You should try to work with the much "nicer" function $sinc(x):=\dfrac{\sin(\pi x)}{\pi x}$.
You could use for example the following approximation of cardinal sine under the form:
$$h(x):=\dfrac{\sin(x)}{x}\approx\dfrac{1-0.035 x^2}{1+0.15x^2-0.018x^4}$$
(I obtained it by adapting a so-called "continuous fraction". See also "Padé approximants".)
with an error less than $2.5 \times 10^{-3}$ on the interval $[-0.8,0.8]$ which becomes the narrower interval $[0.8/\pi,0.8/\pi]$ for $sinc(x)=f(x/\pi).$
As JeanMarie suggested in his answer, Pade approximants are probably the most interesting approach.

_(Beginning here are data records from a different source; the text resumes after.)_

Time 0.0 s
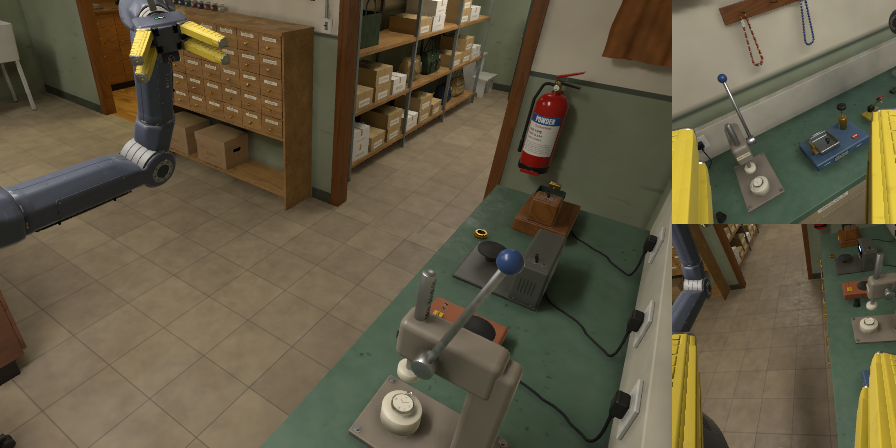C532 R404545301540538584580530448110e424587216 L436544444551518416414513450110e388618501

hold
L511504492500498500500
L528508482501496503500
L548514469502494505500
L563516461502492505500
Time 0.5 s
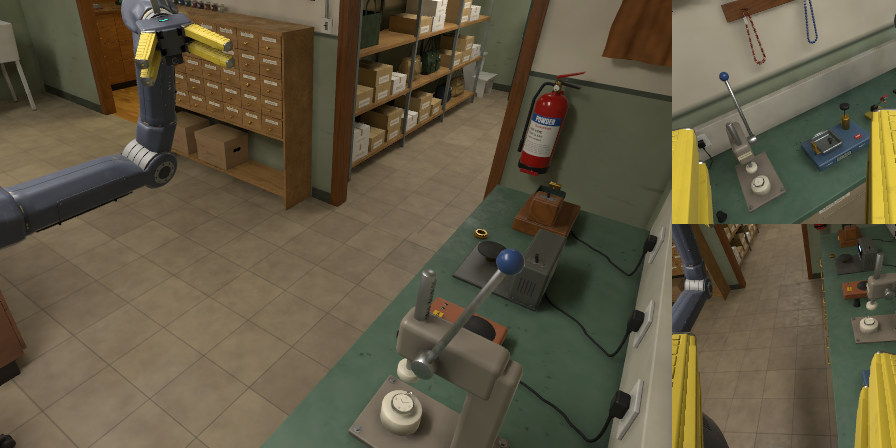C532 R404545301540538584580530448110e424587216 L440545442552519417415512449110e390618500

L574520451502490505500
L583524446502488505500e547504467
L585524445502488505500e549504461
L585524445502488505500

A simple and rather accurate one would be $$\dfrac{\pi x}{\sin(\pi x)}=\frac{1+\frac{13 \pi ^2 }{396}x^2+\frac{5 \pi ^4 }{11088}x^4} { 1-\frac{53 \pi ^2 }{396}x^2+\frac{551 \pi ^4}{166320} x^4}$$ which shows a maximum error at the upper bound $0.85$ (the approximated value being $\approx 5.87170$ for an exact value $\approx 5.88196$.
Using it, if you need sot solve for $x$ equation $$K \text{sinc}(x)=\text{sinc}(y)$$ you will need to solve $$K \frac{ 1-\frac{53 }{396}x^2+\frac{551 }{166320} x^4}{1+\frac{13 }{396}x^2+\frac{5 }{11088}x^4} =\text{sinc}(y)$$ which is just a quadratic equation in $x^2$.

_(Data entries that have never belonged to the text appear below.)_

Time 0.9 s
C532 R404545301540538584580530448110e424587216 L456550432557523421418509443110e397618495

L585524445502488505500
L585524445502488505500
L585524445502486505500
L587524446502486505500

Defining $a=\frac{\text{sinc}(y)} K$, the solutions will then be $$x^2=\frac{6 \left(\pm\sqrt{35} \sqrt{-3985 a^2+130862 a+25583}-455 a-1855\right)}{75 a-551}$$
For illustration purposes, let us use $y=\frac 12$ and $K=3$. This will give as possible positive solutions $x=2.31087$ and $x=6.34097$ while the exact solution would be $x=2.31069$.
Edit
You may be intested by comparing Taylor expansions $$\text{sinc}(x)=1-\frac{x^2}{6}+\frac{x^4}{120}-\frac{x^6}{5040}+\frac{x^8}{362880}-\frac{x^{10}}{3 9916800}+O\left(x^{12}\right)$$ $$\frac{ 1-\frac{53 }{396}x^2+\frac{551 }{166320} x^4}{1+\frac{13 }{396}x^2+\frac{5 }{11088}x^4}=1-\frac{x^2}{6}+\frac{x^4}{120}-\frac{x^6}{5040}+\frac{x^8}{362880}-\frac{x^{10}}{1 005903360}+O\left(x^{12}\right)$$
If you are concerned by the range $0 \leq x \leq 0.85 \pi$, a curve fit would give $$\text{sinc}(x)=\frac{ 1-0.132083 x^2+0.00311873 x^4}{1+0.0345805 x^2+0.000554186 x^4}$$ for a maximum error lower than $10^{-5}$ everywhere.